Arcangeli, Margherita (2017), «Expérience de pensée (GP)», dans Maxime Kristanek (dir.), l'Encyclopédie philosophique, consulté le ..., https://encyclo-philo.fr/experiences-de-pensee-gp
Publié en janvier 2017
Résumé
Le vocabulaire philosophique a récemment consolidé l’utilisation du terme « expériences de pensée » pour désigner des expériences conduites dans le « laboratoire de la pensée » et réalisées grâce à nos capacités d’imagination. Cette pratique, que l’on observe aussi bien dans les disciplines philosophiques, que dans les sciences, est cependant plus ancienne que le terme qui sert à la décrire. Que faut-il alors entendre exactement par « expérience de pensée » ? Pour répondre à cette question il est utile de partir d’exemples concrets. Nous nous proposons d’en détailler deux : une expérience de pensée scientifique et une expérience de pensée philosophique (§1). La discussion des caractéristiques des expériences de pensée nous amènera à aborder deux autres questions importantes, à savoir celle de leur fonction (§2) et de leur indispensabilité (§3).
1. Qu’est-ce qu’une expérience de pensée ?

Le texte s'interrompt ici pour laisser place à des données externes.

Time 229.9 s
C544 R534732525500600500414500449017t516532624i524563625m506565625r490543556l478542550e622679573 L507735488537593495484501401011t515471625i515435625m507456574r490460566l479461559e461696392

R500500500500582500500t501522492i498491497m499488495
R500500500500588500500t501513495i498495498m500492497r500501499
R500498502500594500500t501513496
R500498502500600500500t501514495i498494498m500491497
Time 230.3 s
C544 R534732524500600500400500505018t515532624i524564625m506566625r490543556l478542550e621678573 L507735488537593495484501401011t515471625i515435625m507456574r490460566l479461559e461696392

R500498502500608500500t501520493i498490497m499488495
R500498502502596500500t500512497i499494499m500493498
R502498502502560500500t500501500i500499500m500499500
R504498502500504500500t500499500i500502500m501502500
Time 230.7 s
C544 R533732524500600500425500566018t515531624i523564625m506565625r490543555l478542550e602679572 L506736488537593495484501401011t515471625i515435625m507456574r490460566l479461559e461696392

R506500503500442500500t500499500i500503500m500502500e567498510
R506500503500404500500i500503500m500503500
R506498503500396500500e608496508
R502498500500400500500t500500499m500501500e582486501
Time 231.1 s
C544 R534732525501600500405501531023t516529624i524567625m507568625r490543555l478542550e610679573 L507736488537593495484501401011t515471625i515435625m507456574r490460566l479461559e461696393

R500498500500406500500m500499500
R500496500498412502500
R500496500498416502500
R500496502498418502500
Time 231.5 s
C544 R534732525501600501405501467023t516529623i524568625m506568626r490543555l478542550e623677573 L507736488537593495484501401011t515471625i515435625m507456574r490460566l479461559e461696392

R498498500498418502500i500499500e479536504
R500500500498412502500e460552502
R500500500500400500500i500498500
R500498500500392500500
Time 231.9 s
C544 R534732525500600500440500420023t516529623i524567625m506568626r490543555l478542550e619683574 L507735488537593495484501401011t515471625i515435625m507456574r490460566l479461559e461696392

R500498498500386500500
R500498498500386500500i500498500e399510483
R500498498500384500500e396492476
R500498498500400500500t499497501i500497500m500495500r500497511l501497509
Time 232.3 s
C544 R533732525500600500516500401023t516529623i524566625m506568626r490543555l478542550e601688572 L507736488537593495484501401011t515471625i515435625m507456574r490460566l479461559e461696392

Galilée sur la chute libre des corps
L’expérience de pensée scientifique la plus citée, et qui a le mérite d’être une expérience de pensée réussie, est celle qu’a conduite Galilée au sujet de la chute des corps. Galilée a remarqué que la théorie aristotélicienne du mouvement, selon laquelle la vitesse d’un corps en chute libre est proportionnelle à son poids, conduisait à une contradiction. Pour le démontrer, Galilée nous demande de faire l’expérience de pensée suivante : supposons qu’on relie deux objets de poids différents par une corde et qu’on les lâche d’une certaine hauteur (de la tour de Pise, par exemple). La théorie aristotélicienne du mouvement conduit à des conclusions contradictoires dès lors qu’il s’agit de déterminer la vitesse relative de l’objet composé par rapport à celles des deux autres objets : d’un côté, elle devrait prendre une valeur intermédiaire entre la vitesse de l’objet plus lourd et celle de l’objet plus léger, puisque le plus lent retarde le plus rapide à cause de la corde qui les relie ; d’un autre côté, le poids total des deux corps reliés par la corde est plus grand que le poids de chacun des deux corps pris individuellement, et donc la vitesse de l’objet composé doit être supérieure à la vitesse de chacun des objets composants. Ces deux conclusions se contredisent l’une l’autre. Ainsi, simplement en imaginant la chute libre de deux corps de poids différents reliés par une corde, Galilée peut réussir à nous convaincre que la théorie aristotélicienne du mouvement est incohérente.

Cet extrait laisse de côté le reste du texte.